This distribution would not be subject to employment taxes which would equate to a 15.3% tax savings. It can help companies save money on income taxes in the long run while avoiding double taxation.
S corp ownership
To qualify for S corp status, the corporation must meet the following requirements:
- Be a domestic corporation
- Have only allowable shareholders (individuals, certain trusts, and estates)
- No more than 100 shareholders
- Only one class of stock
- Not be an ineligible corporation (certain financial institutions, insurance companies, and domestic international sales corporations)
S corp management structure
S corps have specific requirements regarding their management structure. An S corp must have shareholders and officers.
- Shareholders: Owners of the company
- Officers: Manage the day-to-day operations of the company
Shareholders can play a dual role by choosing a shareholder-officer position, instead of hiring officers.
Some companies also have a board of directors, but it’s not mandatory. If the company has a board of directors, the shareholders typically elect them.
S corps must also follow certain corporate formalities, including holding annual meetings and maintaining proper records of company activities. Regulations vary by state, but they usually include recording meeting minutes.
How to choose between an LLC or S corp
Choosing between an LLC and an S corp depends on various factors, including your business goals, structure, and tax considerations. Below are some guidelines to help determine the right one for you.
When to choose an LLC
Choose an LLC when you want:
- A more flexible and less formal business structure
- Fewer administrative requirements
- Greater flexibility in management, ownership, and profit distribution
- Flexible payroll requirements
Small businesses and startups that need operational flexibility would operate best as an LLC.
When to choose an S corp
Choose an S corp when you want:
- A corporate legal business structure without being subject to double taxation
- Potential tax advantages, particularly if you’re a business with substantial profits
- Consistent income and benefits for owners while enjoying the tax advantages of pass-through taxation
- To attract outside investors for rapid growth
Growing, high-income earning companies can see potential tax advantages from choosing an S corp status.
Choose the best entity type for your business
If you’re unsure which entity type to choose, you can use a tax service like Xendoo.
Which is better for taxes: LLC or S corp?
The answer depends on your specific circumstances. However, an S corp can provide potential tax savings for businesses with higher profits because they allow for structured tax planning and savings.
LLCs may be more advantageous for businesses with lower profits or companies that need flexible operational and payroll requirements.
Why choose an S corp over an LLC?
An S corp can offer tax savings by potentially reducing self-employment taxes. It can also be a more appealing structure for businesses with plans for significant growth or attracting outside investors.

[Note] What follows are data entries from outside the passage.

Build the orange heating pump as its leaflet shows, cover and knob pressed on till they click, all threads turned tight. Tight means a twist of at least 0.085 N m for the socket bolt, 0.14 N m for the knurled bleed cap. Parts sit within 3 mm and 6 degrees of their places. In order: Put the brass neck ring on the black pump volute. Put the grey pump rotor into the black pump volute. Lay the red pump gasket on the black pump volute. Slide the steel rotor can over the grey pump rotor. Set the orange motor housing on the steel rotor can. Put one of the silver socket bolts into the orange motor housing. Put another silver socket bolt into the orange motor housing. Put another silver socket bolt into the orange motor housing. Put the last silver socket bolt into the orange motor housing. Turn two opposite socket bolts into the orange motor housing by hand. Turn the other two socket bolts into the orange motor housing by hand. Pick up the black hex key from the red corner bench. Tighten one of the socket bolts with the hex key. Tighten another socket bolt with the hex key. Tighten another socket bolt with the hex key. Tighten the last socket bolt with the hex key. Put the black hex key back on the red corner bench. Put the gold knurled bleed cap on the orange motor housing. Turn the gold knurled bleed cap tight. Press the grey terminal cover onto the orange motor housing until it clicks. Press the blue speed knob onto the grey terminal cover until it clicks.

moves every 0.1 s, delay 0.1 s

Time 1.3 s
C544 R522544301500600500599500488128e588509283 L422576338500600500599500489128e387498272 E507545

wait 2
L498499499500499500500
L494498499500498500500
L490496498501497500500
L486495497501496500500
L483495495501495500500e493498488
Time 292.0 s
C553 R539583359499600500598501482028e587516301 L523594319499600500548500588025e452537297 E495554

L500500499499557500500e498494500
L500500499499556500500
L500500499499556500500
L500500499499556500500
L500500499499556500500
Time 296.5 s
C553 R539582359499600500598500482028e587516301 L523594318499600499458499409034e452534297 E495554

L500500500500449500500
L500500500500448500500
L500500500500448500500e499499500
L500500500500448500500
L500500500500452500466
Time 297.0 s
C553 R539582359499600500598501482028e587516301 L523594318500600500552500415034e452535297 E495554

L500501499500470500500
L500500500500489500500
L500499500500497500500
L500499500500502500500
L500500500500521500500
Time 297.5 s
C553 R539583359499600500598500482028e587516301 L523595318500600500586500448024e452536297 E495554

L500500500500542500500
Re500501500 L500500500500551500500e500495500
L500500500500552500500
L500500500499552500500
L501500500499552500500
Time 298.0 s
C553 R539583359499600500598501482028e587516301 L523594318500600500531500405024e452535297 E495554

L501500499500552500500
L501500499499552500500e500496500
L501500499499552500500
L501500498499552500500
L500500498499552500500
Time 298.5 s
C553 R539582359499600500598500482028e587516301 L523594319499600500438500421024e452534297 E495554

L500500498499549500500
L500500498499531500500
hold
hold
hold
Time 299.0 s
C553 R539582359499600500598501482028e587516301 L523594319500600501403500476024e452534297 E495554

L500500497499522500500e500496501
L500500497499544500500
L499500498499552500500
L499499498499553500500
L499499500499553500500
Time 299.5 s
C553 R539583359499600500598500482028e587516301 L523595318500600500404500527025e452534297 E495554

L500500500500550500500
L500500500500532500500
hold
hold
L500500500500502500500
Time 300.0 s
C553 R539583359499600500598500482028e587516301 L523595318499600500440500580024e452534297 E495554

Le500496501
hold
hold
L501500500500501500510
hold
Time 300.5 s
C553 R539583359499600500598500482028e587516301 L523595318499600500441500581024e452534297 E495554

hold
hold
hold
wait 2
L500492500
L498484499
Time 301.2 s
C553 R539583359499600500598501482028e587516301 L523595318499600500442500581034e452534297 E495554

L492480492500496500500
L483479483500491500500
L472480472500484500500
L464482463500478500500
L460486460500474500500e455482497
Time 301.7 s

Do S corps pay self-employment tax?
No, an S-corp does not pay self-employment taxes. Instead, owners receive a reasonable salary and have payroll taxes withheld from their paychecks.
They also receive distributions from the company’s profits, but they aren’t subject to tax.
Can you switch from an LLC to an S corp?
Yes, it’s possible to switch from an LLC to an S corporation by filing the required forms with the IRS. You also need to qualify as an eligible entity for S corporation status and follow the specific steps the IRS outlines.